UDFs in Flow V2
UDFs provide custom functionality to your Flow.
Adding the Apply UDF step
You can add the Apply UDF step to a Flow.
-
Open an
.ibflow
file and click Tools > Add Step > Select Step > Apply UDF. -
Set the input and output extensions.
-
Set the input and output folders.
-
Add a registered custom function to the Formula field. The Apply UDF step is added as the last step.
To add the Apply UDF step in a different order, delete previous steps until you can add the Apply UDF step in the right place. Then add the Flow steps that you removed back to your Flow. Be sure to verify the associated input and output folders, scripts directories, and other supporting file structures for the steps that you move.
Pre- and post-run hooks
Custom functions that are defined in the scripts directory and registered with the custom function name can be run before and after a Flow.
-
Pre-Flow UDFs are run immediately after the output folder setup
-
Post-Flow UDFs are run after the entire Run Flow, Run Flows, or Run Metaflow completes
The Post-Flow UDFs for Metaflow work only on binary (.ibflowbin
) files.
Scripts location
For Run Flow, Run Flows, and Run Metaflow, you must define the pre-Flow and post-Flow UDFs within a scripts directory. The scripts directory must be in the same folder as the Flows. The folder is usually called the Workflows/
.
To use the Flow root directory and the file-like object during the custom post-hook step, write your UDF function to accept the flow_info_json
and clients
parameters.
Special input variables
The flow_info_json
dictionary is type FlowInfoDict and contains runtime information about the Flow.

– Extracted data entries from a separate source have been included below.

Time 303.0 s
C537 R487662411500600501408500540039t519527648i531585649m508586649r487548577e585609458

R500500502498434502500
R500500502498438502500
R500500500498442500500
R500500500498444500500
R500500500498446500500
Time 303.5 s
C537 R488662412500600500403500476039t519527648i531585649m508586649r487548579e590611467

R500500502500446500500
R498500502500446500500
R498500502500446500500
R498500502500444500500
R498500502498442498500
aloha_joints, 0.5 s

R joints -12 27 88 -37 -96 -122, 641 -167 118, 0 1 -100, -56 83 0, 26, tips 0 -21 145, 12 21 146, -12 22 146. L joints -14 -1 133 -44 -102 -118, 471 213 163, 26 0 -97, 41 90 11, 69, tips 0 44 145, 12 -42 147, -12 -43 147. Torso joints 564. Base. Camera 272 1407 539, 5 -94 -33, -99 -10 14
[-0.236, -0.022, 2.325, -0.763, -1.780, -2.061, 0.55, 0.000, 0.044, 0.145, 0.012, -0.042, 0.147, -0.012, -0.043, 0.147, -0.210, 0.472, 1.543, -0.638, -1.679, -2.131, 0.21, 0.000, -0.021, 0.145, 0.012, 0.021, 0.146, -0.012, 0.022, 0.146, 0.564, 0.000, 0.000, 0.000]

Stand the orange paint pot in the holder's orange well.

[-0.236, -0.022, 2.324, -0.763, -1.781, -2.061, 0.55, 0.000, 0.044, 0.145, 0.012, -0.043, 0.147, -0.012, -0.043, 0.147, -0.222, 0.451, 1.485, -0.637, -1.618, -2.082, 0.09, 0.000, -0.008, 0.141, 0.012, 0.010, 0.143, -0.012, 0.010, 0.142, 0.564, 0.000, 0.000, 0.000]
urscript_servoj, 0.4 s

FlowInfoDict = TypedDict('FlowInfoDict',
{'root_output_folder': Text})
-
root_output_folder
is the absolute path to the Run Flow/Flows/Metaflow operation’s output directory. -
input_folder
is the absolute path to the input directory on which we are running the Flow. -
CONFIG
is a set of key-value pairs that are dynamically passed at runtime into a Flow.- An example runtime config:
{"key1": "val1", "key2": "val2"}
- An example runtime config:
-
clients
is an object that contains a property calledibfile
.
To enable forward compatibility, be sure to update your existing functions to accept a variable number of **kwargs
.
Logging in UDF
Use Python’s standard logging
library to log messages from an Apply UDF step, a pre-flow UDF, or a post-flow UDF. Logs will show up in Flow Dashboard. You can filter to see only the logs from UDFs by selecting the “Show Developer Logs Only” option.
Flow logs currently have a size limit of 20MB per job ID by default. As a good practice, avoid logging binary values (like images), entire IBDOCs, or extraction results that might contain PII. Logs are stored in the file system.
Logging in UDFs used to be done by the LOGGER object from function context. Although LOGGER
is still supported, we recommend you to directly use the logging
library from Python now.
Pre-Flow UDF example
Sample pre-run UDF:
import logging
def custom_prep_fn(flow_info_json, clients, **kwargs):
logging.info('Flow info json {}'.format(flow_info_json))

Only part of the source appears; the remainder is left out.